Night Conjurings: Tales of Terror Read online

Page 2


  Aside from the sunken features and the gray, slimy skin, the body didn’t seem to have decomposed, and the odor around the pit wasn’t like a rotting body but more like some sickeningly sweet flower. Brad held his bandana against his nose.

  Child or woman, it didn’t look altogether human, and Brad suddenly realized it was probably a plastic dummy that had been used in a carnival sideshow. He wondered how Butch had gotten his hands on it.

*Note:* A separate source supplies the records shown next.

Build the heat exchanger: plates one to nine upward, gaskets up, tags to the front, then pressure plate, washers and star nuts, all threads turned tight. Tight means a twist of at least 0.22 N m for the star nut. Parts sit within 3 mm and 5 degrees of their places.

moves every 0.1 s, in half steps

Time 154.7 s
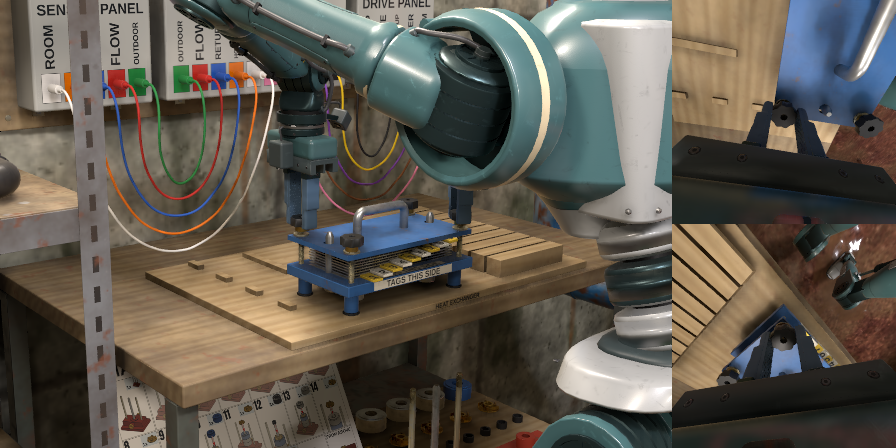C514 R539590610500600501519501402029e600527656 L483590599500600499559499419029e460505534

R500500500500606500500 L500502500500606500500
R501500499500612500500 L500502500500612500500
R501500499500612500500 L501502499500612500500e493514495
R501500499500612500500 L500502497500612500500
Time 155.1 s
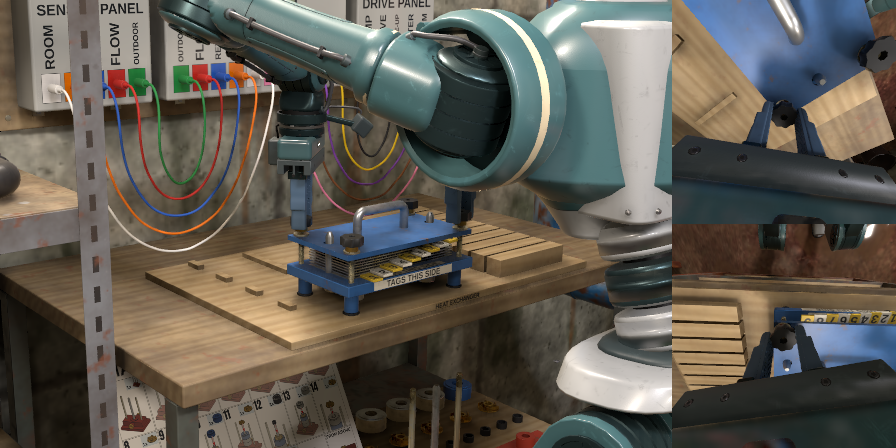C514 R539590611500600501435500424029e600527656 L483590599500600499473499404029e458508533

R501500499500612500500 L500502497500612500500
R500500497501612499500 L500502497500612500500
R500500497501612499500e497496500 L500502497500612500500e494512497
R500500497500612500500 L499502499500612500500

  “What is it?” he whispered.

  “She ain’t an it, she’s a she,” Butch said quietly. “Her name is Kadava.”

  “How do you know that?”

  “She told me.”

  “You’re nuts. That thing’s not alive.”

  “Wanna bet?”

  Butch held the cage trap above the pit and unlatched the door. The figure’s eyes snapped open as the terrified rabbit fell, and the small hands shot up and snatched it out of the air. The rabbit shrieked, but the sound was cut short when one of the talon-like fingernails sliced its neck open.

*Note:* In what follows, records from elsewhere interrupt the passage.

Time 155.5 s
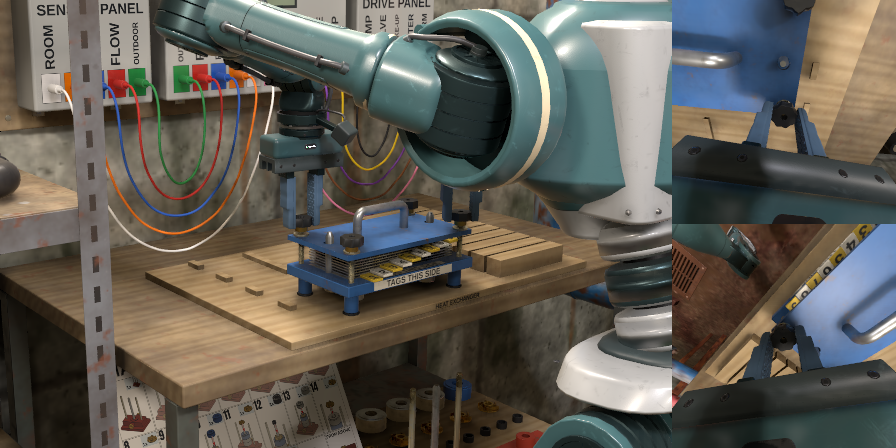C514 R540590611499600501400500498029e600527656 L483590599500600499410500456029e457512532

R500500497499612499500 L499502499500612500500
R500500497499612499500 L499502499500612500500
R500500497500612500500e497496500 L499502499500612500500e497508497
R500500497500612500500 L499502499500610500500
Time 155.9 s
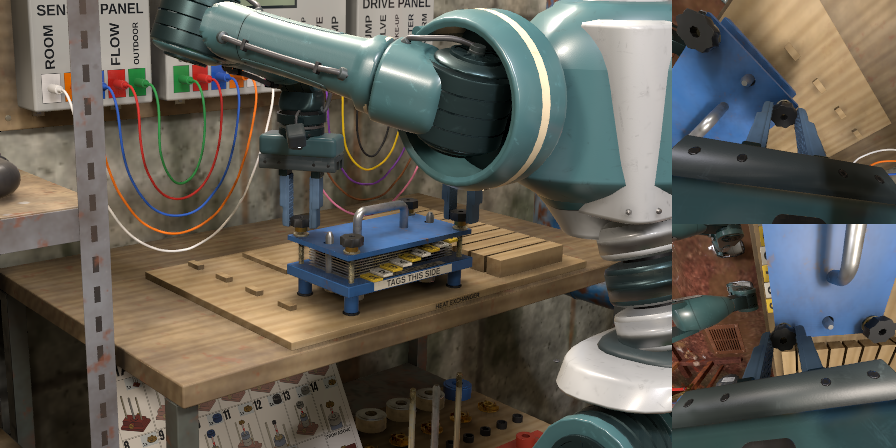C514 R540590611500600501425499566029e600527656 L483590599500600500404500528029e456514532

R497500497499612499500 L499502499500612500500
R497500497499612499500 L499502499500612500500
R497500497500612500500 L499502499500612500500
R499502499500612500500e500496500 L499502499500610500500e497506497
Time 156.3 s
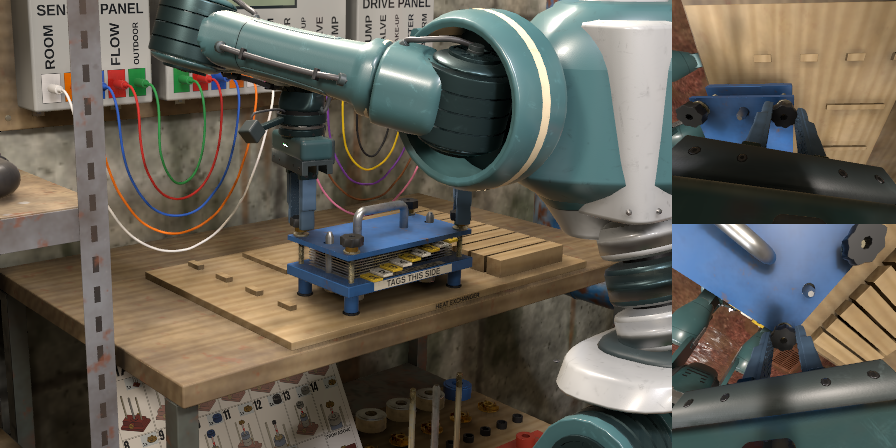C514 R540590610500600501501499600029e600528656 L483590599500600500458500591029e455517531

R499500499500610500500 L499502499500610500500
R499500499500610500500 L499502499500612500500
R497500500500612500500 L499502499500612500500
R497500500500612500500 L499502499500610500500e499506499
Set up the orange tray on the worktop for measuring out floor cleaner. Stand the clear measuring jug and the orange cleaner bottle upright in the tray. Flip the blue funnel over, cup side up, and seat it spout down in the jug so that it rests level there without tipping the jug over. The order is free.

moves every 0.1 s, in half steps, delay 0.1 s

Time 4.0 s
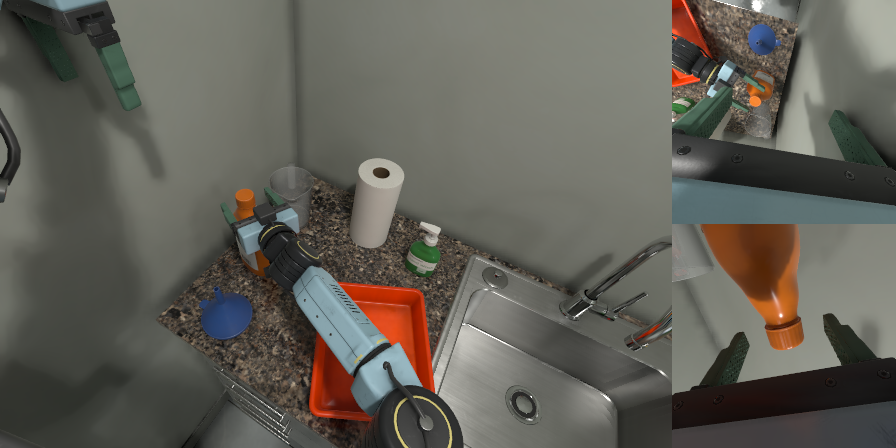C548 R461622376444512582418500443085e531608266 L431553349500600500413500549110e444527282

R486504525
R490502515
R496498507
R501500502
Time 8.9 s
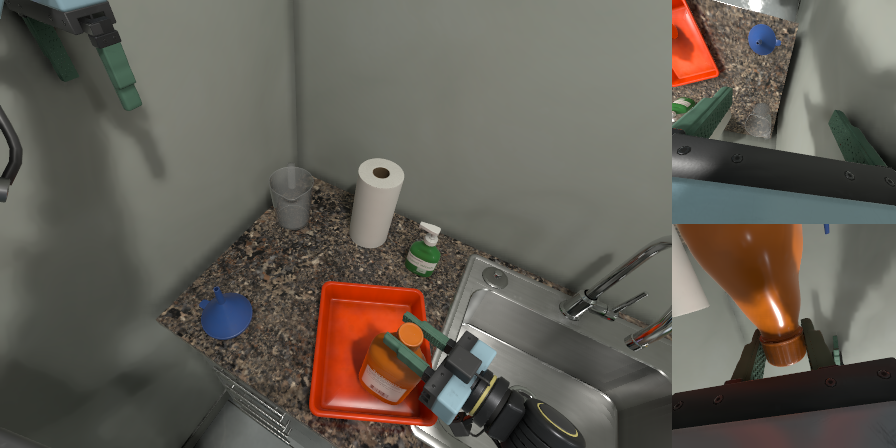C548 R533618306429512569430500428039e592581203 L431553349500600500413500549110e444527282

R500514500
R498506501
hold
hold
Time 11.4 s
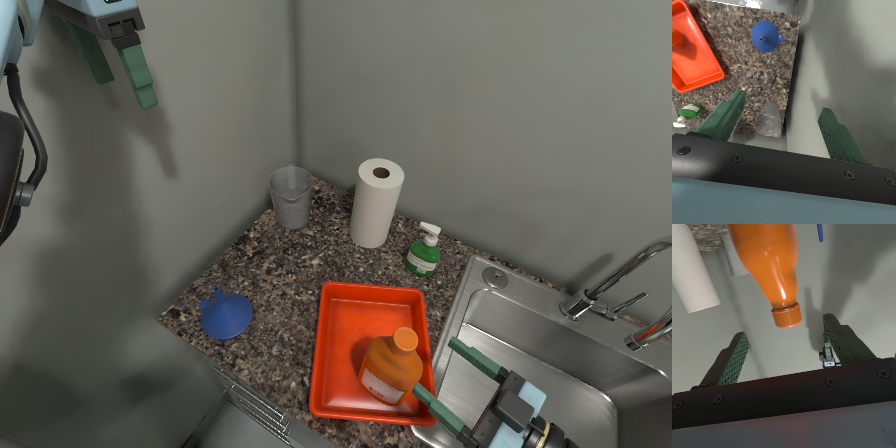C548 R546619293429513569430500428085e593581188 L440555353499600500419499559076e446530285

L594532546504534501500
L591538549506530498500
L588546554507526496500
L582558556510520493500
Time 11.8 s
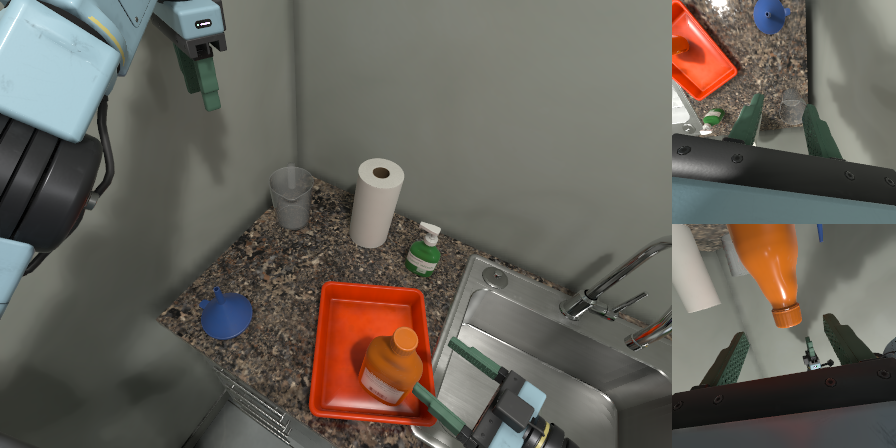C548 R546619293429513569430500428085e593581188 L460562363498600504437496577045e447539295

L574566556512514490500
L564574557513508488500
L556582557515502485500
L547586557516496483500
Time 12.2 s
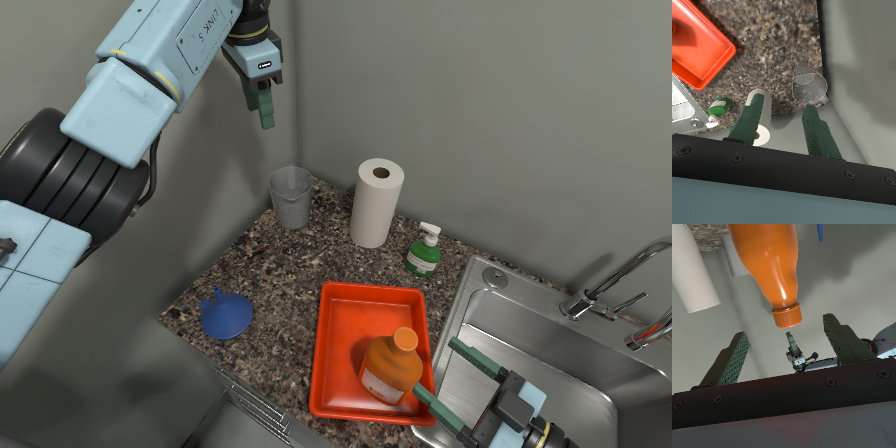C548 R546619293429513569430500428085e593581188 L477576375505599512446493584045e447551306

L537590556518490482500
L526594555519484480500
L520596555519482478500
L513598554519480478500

  The little gray woman held the rabbit’s gaping throat to her mouth, slurping and swallowing noisily as the blood poured into her mouth.

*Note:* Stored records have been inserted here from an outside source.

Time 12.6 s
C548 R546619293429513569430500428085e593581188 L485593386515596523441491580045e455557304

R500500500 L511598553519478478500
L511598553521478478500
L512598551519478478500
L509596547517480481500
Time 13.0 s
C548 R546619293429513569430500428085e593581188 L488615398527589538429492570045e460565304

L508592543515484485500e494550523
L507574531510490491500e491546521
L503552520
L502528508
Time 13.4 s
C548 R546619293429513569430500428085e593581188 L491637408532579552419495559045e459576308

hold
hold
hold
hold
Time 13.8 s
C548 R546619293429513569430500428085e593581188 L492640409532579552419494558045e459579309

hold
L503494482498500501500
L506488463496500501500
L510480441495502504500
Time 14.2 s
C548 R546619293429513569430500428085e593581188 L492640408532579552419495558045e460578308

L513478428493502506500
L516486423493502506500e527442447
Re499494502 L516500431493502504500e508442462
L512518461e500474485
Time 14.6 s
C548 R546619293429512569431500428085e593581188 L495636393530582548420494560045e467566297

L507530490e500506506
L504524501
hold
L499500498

  Brad backed away from the pit and let out a loud noise, halfway between a groan and a scream. Then he was dashing through the darkness, stumbling over rocks as he ran toward the narrow crevice of outdoor light glowing in the distance.

  ***

  “Kadava comes from another world,” Butch said.

  He and Brad were sitting at a dilapidated picnic table behind the house so they wouldn’t be overheard. Evening was approaching, and the mosquitoes were thick.

  “You mean like a different planet?” Brad asked.

  “I don’t know. She just says it’s a different world.”

  “Did she come in a spaceship?”

  “She don’t need no spaceship. She can go anywhere she wants. She knows how to slip through the doorways of space. Them’s her own words.”

  “You mean she talks to you?”

  “Of course she does. She don’t have to move her lips. I can hear her talkin’ inside my head and I don’t even have to be close to her. She could start talkin’ to me right now and I’d hear her.”

  “Maybe you just imagine she’s talking to you. Like your teddy bear.”

  “Fuck you. Did you just imagine what she done to that rabbit?”

  Brad sipped his Mountain Dew and swatted a mosquito. “So what’s she doing in that cave?”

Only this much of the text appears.